Under what circumstances can a state rely on Article 16(1)’s second sentence? When can authorities justifiably claim they “cannot” detain migrants in a specialized facility and must use a prison? The Advocate General, in his Opinion, clarifies the application of this exception clause. He links it to Article 18 of the Directive, which allows states to deviate from Article 16(1) in emergencies, such as when a large, unexpected influx of third-country nationals overwhelms detention facility capacity. The Advocate General suggests that the “emergency situations” described in Article 18(1) provide insight into other circumstances where states might invoke the exception clause in Article 16(1). Therefore, a member state can justify prison detention only under exceptional and legitimate circumstances, such as proven necessity, where a careful assessment of the situation necessitates such a solution.

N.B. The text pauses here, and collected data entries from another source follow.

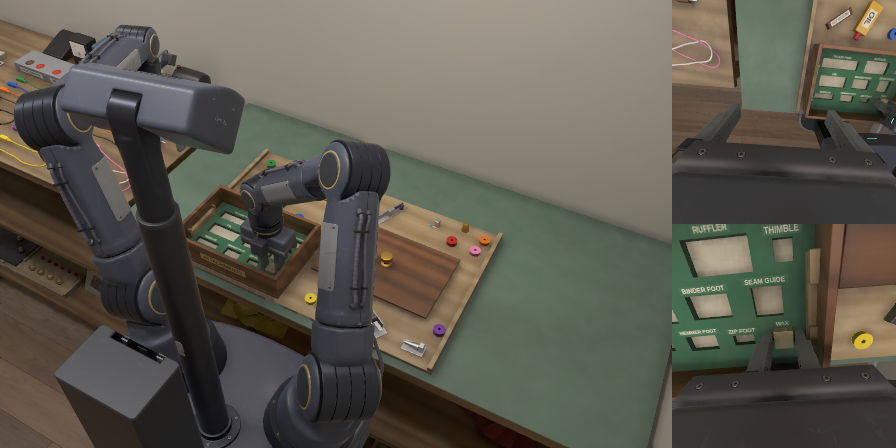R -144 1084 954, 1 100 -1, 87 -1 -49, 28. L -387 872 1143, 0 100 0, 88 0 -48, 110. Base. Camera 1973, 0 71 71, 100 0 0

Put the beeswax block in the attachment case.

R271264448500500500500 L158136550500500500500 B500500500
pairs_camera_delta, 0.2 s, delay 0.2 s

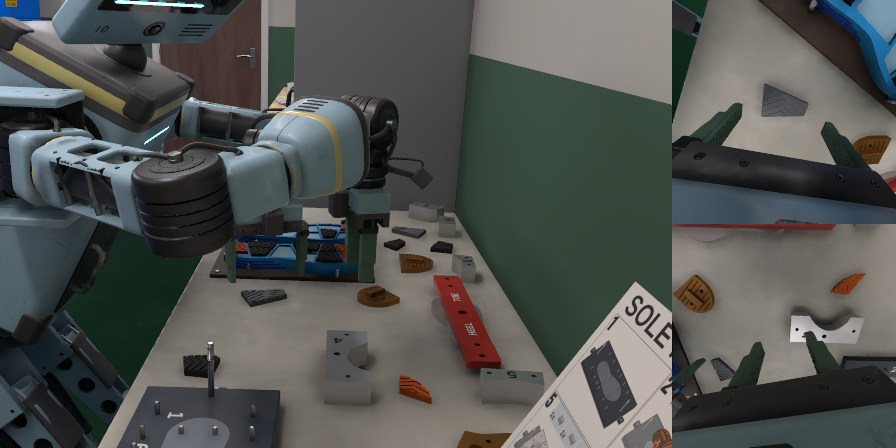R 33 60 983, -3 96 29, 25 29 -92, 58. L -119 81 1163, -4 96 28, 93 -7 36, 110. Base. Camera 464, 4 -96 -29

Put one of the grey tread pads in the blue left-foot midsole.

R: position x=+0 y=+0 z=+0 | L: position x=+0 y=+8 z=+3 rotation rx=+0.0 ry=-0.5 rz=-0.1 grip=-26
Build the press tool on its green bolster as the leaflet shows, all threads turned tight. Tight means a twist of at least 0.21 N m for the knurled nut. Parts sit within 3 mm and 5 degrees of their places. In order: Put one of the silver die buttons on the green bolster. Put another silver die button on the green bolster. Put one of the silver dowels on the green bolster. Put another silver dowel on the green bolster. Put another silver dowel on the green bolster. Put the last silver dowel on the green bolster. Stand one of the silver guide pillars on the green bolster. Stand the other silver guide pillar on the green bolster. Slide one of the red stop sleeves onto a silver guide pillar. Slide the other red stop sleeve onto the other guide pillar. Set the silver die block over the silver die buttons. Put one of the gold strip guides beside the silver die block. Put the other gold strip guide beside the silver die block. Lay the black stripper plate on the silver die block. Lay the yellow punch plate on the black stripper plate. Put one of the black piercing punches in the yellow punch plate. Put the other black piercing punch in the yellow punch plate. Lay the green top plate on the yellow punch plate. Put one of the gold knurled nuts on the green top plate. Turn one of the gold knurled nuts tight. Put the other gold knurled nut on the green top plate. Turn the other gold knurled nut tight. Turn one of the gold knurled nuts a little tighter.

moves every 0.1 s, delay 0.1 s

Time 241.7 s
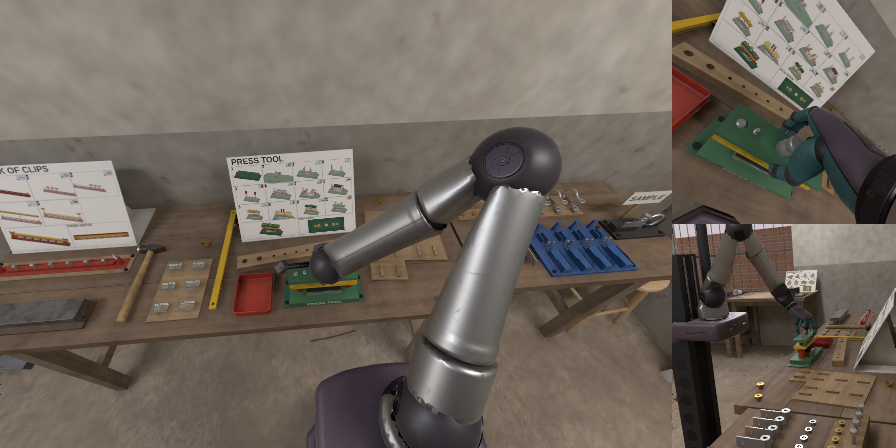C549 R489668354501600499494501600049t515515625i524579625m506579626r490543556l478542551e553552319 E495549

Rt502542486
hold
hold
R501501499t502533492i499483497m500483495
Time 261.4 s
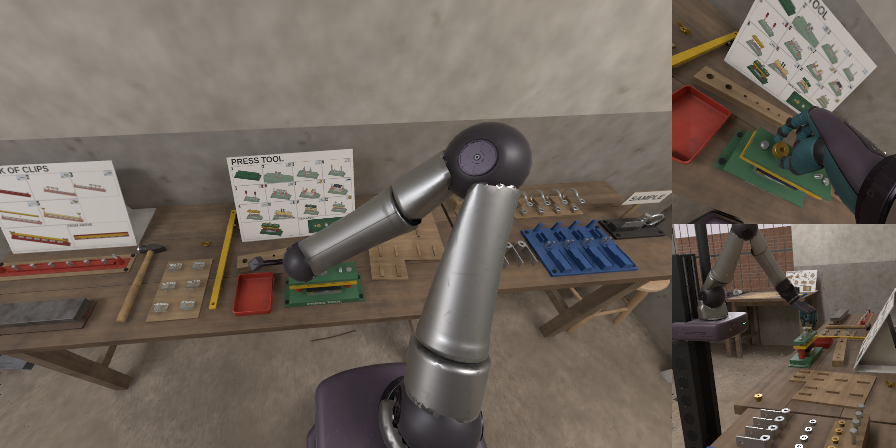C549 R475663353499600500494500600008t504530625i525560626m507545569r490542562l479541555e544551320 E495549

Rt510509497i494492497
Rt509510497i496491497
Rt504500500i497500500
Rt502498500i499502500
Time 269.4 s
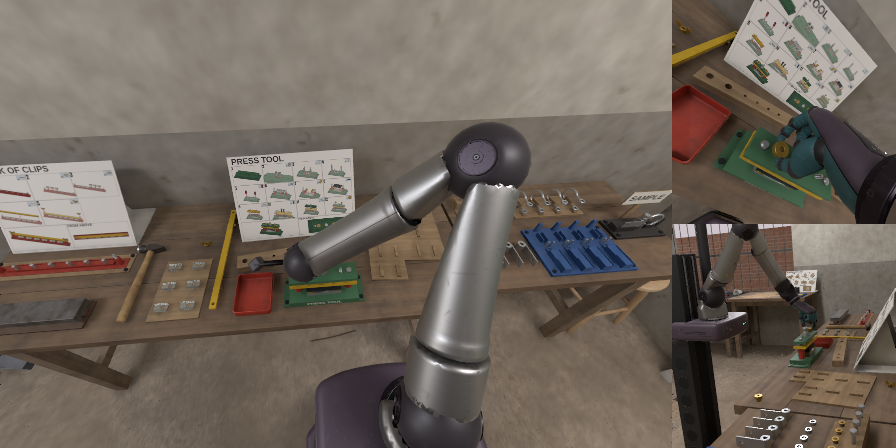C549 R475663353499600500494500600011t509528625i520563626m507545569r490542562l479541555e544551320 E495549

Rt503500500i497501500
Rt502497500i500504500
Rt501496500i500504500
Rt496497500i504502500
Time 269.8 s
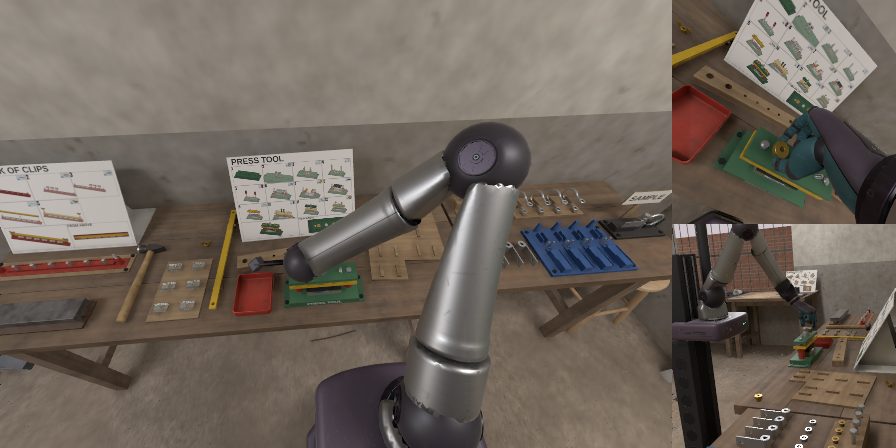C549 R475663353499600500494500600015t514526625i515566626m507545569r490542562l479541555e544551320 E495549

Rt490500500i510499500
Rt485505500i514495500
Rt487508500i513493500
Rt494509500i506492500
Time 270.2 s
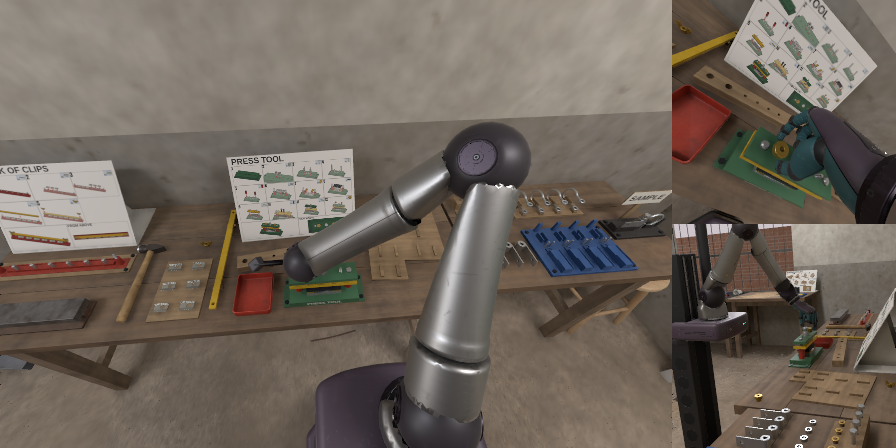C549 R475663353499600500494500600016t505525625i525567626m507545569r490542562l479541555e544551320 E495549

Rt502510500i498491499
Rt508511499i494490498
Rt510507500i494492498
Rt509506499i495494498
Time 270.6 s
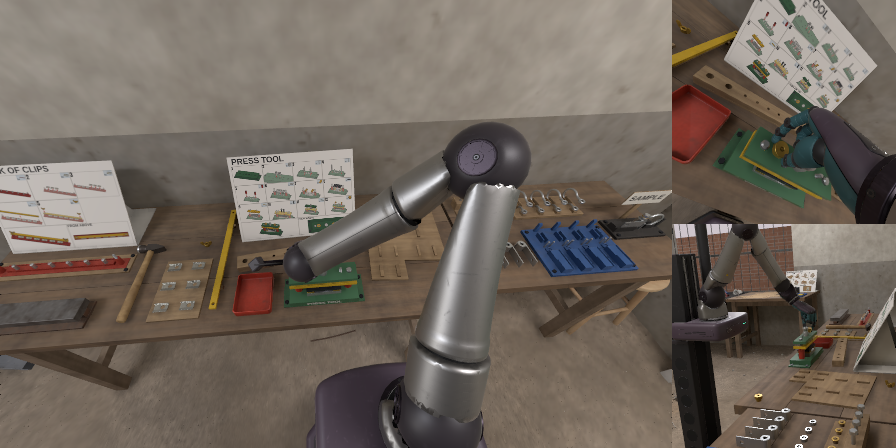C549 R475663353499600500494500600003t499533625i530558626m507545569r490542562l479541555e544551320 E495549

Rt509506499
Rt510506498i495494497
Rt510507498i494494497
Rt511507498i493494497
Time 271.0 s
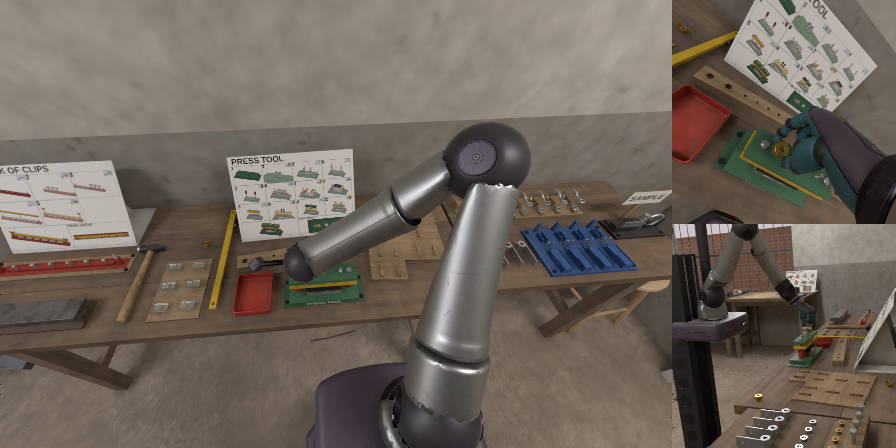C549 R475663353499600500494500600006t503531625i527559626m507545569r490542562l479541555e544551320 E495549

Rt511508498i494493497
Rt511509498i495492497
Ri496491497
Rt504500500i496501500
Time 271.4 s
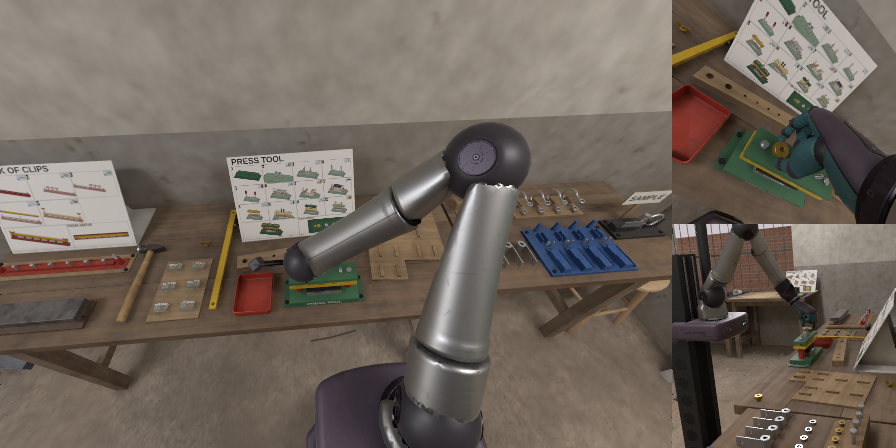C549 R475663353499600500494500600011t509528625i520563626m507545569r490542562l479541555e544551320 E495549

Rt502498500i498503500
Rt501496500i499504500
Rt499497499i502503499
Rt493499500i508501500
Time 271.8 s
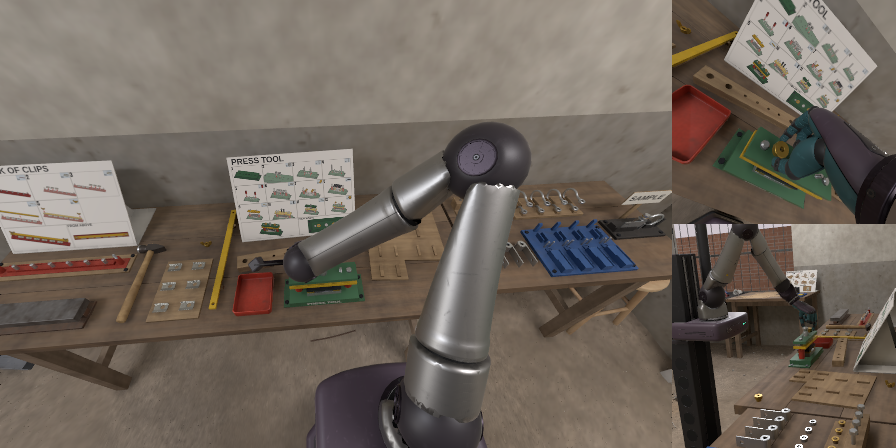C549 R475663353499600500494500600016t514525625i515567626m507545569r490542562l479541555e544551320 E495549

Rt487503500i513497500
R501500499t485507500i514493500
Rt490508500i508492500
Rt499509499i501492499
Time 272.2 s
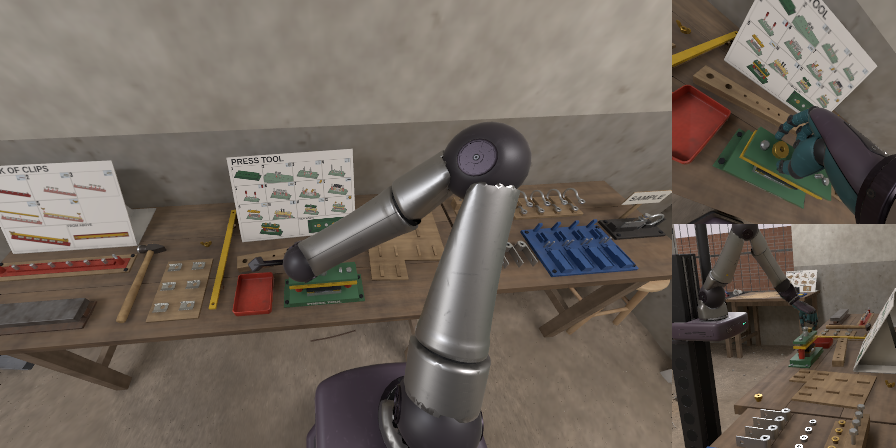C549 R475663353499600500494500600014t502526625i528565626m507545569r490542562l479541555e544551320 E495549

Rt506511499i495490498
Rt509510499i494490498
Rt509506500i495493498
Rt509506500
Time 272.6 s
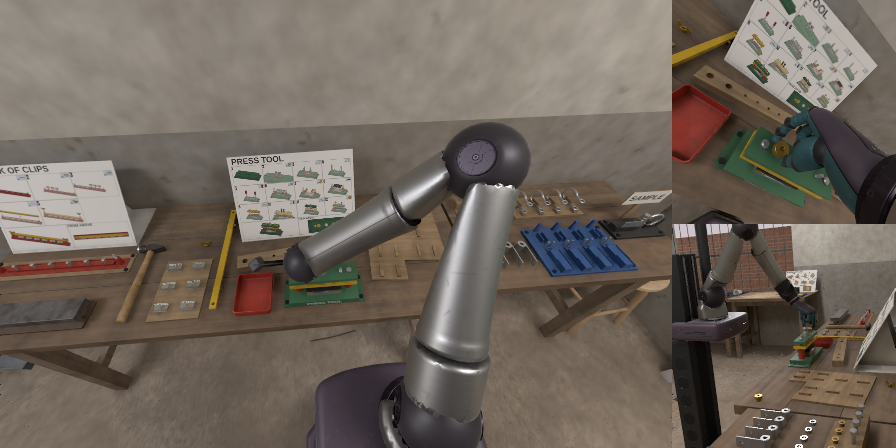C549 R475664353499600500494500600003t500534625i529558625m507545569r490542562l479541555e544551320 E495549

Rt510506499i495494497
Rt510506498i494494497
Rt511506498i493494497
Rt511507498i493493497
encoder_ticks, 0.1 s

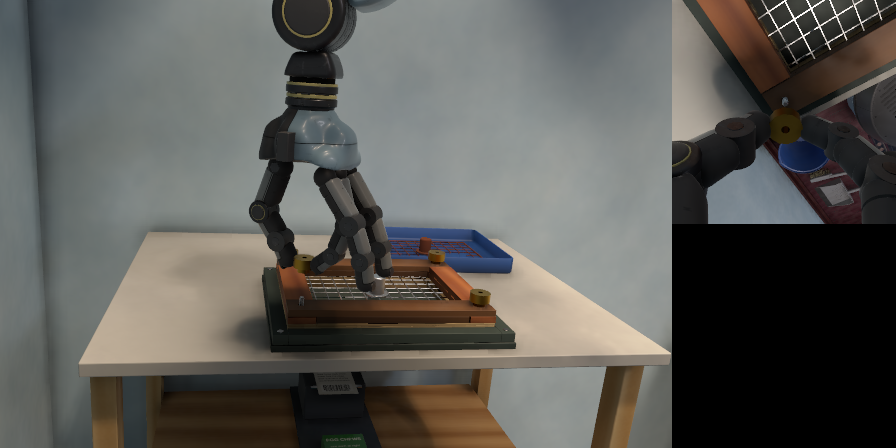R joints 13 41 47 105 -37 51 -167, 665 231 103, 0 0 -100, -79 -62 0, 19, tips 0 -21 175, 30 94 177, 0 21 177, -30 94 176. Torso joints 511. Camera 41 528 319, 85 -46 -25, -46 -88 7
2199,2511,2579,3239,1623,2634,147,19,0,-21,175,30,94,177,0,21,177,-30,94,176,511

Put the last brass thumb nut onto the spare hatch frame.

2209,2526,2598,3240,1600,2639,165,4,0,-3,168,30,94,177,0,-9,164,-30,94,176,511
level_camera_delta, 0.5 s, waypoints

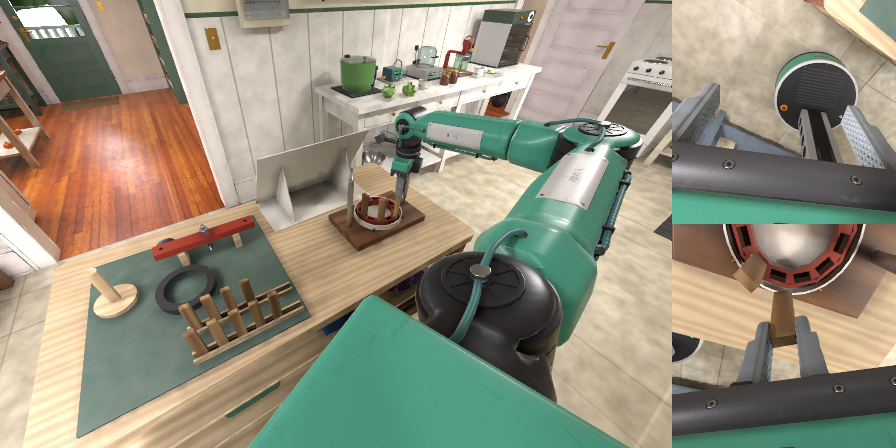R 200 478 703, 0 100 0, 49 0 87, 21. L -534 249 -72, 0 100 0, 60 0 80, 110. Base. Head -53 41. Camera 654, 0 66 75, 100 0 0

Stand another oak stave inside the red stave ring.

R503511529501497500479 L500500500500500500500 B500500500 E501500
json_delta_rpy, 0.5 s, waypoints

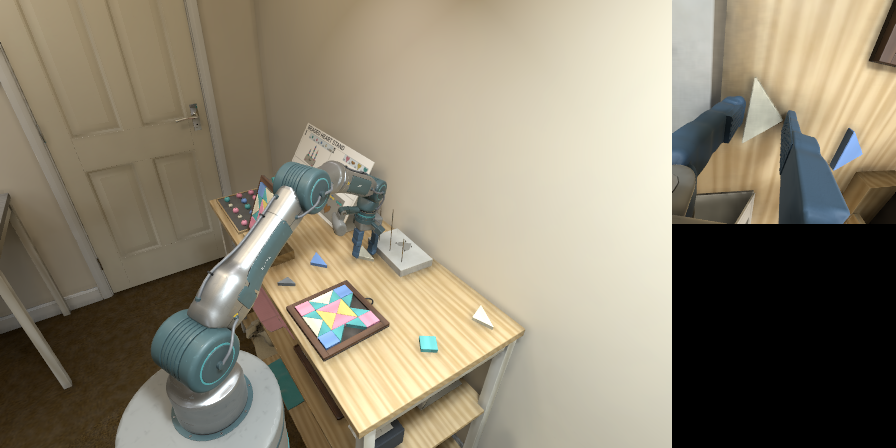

The judgments in Bero & Bouzalmate and Pham, alongside the Advocate General’s comprehensive views, significantly restrict using prisons to detain migrants. However, research by the Global Detention Project shows that police stations, more often than prisons, are used across Europe in place of specialized facilities. This practice has drawn criticism from the European Committee for the Prevention of Torture and Inhuman or Degrading Treatment or Punishment (CPT), which argues that police stations are generally unsuitable for prolonged detention and should only be used for brief periods. Despite this, states often apply their standard maximum detention limits to migrants held in police stations. This raises the question: is this practice compatible with Article 16(1) of the Returns Directive, which makes no mention of using police stations? Can the Court’s decisions in Bero & Bouzalmate and Pham be applied in this context? This widespread practice among the Directive’s member states requires evaluation by the CJEU.
Finally, the Court’s stance in Pham regarding the separation obligation aligns the Directive’s provisions with international human rights standards. The Court considers it a fundamental condition (not merely a procedural one) for detaining migrants in prisons. Therefore, if a state cannot provide separate accommodation in prison, it cannot invoke the exception clause under Article 16(1). However, the specifics of this separation obligation remain unclear. Is it enough to provide separate cells for migrants while allowing contact with other detainees during meals or recreation? Or does the obligation necessitate separate units for immigration detainees? The Court does not provide clarification. Without a clear understanding of the Court’s interpretation of the separation principle, assessing practices across the EU is difficult. In fact, the European Commission’s recent communication on EU return policy indicates that the legislation in nine countries does not fully mandate a “strict separation” between immigration detainees and the general prison population. Perhaps the Advocate General’s view should be adopted, which defines the separation requirement as “the strict separation of migrants from ordinary prisoners by establishing a separate unit completely isolated from the rest of the prison, offering no possibility of communication with persons convicted or remanded in custody.”